The American Academy of Pediatrics released a statement in response to Trump’s choice of Kennedy for HHS secretary that defended vaccines as “the safest and most cost-effective way to protect children, families and communities from disease, disability and death.”

In the 2017 speech, Kennedy singled out several departments within the CDC he was “concerned about.” 

First was the Advisory Committee on Immunization Practices (ACIP), a group of medical and public health experts who review safety data and make vaccine recommendations, which the CDC uses to create immunization schedules. As HHS secretary, Kennedy would be charged with appointing ACIP members. Anti-vaccine groups have for years attended ACIP meetings to share false information during public comment. In his 2017 speech, Kennedy criticized ACIP as a group of self-interested actors who base decisions on financial gain instead of public health. 

“The people who are on ACIP are not public health advocates,” he said. “They work for the vaccine industry.”

The CDC screens ACIP members, who are largely medical professionals and cannot be employed by vaccine manufacturers. Members are required to disclose both real and perceived conflicts of interest. 

Another branch of the CDC “that we worry about,” Kennedy said in 2017, was the Immunization Safety Office, which, alongside other agencies, monitors vaccine safety and reports findings and concerns to ACIP. 

Kennedy claimed the mission of the Immunization Safety Office “has become subsumed by the broader mission of CDC, which is: Promote vaccines and get as many people to use them” as possible. One of Kennedy’s central pieces of evidence involved William Thompson, a psychologist and former senior scientist at the CDC who came forward in 2014 to allege he and other researchers had hidden data that suggested the measles-mumps-rubella vaccine increased the risk of autism in Black boys. (Those claims have been debunked.) 

The Immunization Safety Office maintains the Vaccine Safety Datalink, which houses data from patient health records used to conduct studies about rare adverse events following immunization. This raw data is available to researchers, but isn’t public for a variety of reasons including concerns over privacy, misrepresentation of data, and manpower. 

Kennedy suggested in the 2017 speech that the walled access is nefarious. “Oh, they’ve hidden it, and they won’t let anybody in it, except their own guys who cherry-pick and design these fabricated studies and change the protocols constantly to try to use it to defend vaccines,” Kennedy said. “It’s being used instead to craft these fabricated, fraudulent studies by in-house bought-and-paid-for ‘biostitutes’ to fool the public about vaccine safety.” (Biostitutes is a term Kennedy has used often: Seemingly it is a portmanteau of “biologist” and “prostitute” he has explained means “industry-paid junk scientists.”)

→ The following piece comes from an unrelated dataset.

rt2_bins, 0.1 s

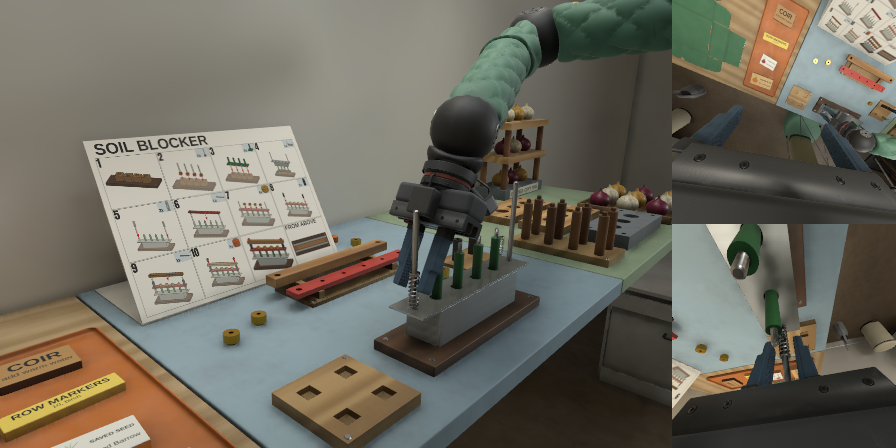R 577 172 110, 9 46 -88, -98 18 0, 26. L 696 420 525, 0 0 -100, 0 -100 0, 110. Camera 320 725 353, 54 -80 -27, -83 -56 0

Kennedy recently said that within two months of leading HHS and CDC, he will be able to figure out what causes autism. In his 2017 speech, he explained his belief that the CDC’s vaccine safety database would provide the answer to whether “something” in vaccines was making children vulnerable to other kinds of disease — a theory without evidence. “We would know the answer to that question if we were given access to the vaccine safety database, but they’ve hidden it,” Kennedy said. 

Last month on CNN, Howard Lutnick, co-chair of Trump’s transition team, said that after a conversation with the not-yet-nominated HHS secretary, he understood Kennedy wanted access to federal health data so he could show vaccines are unsafe and force manufacturers to stop making them.

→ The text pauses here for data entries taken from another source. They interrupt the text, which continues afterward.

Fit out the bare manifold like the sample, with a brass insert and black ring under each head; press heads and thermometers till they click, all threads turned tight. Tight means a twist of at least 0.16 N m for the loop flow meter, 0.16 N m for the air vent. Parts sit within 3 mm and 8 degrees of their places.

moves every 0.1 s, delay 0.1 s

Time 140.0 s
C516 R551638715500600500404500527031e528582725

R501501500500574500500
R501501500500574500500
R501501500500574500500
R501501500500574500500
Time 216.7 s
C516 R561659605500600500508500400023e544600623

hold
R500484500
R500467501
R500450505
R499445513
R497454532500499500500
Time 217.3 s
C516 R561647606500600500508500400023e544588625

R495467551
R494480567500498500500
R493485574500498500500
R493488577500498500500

“He says, if you give me the data, all I want is the data and I’ll take on the data and show that it’s not safe. And then if you pull the product liability, the companies will yank these vaccines right off of the market. So that’s his point,” Lutnick said.

This weekend, Trump picked former congressman Dr. Dave Weldon to lead the CDC. Weldon has also spoken at AutismOne conferences. He introduced a bill in 2007 related to vaccine data that died in committee; it would have removed vaccine safety research from the purview of the CDC to a separate HHS agency. 

In 2004 remarks at AutismOne, Weldon suggested vaccines caused neurological problems and said parents of autistic children were "the 900-pound gorilla that has not had its voice heard adequately on Capitol Hill."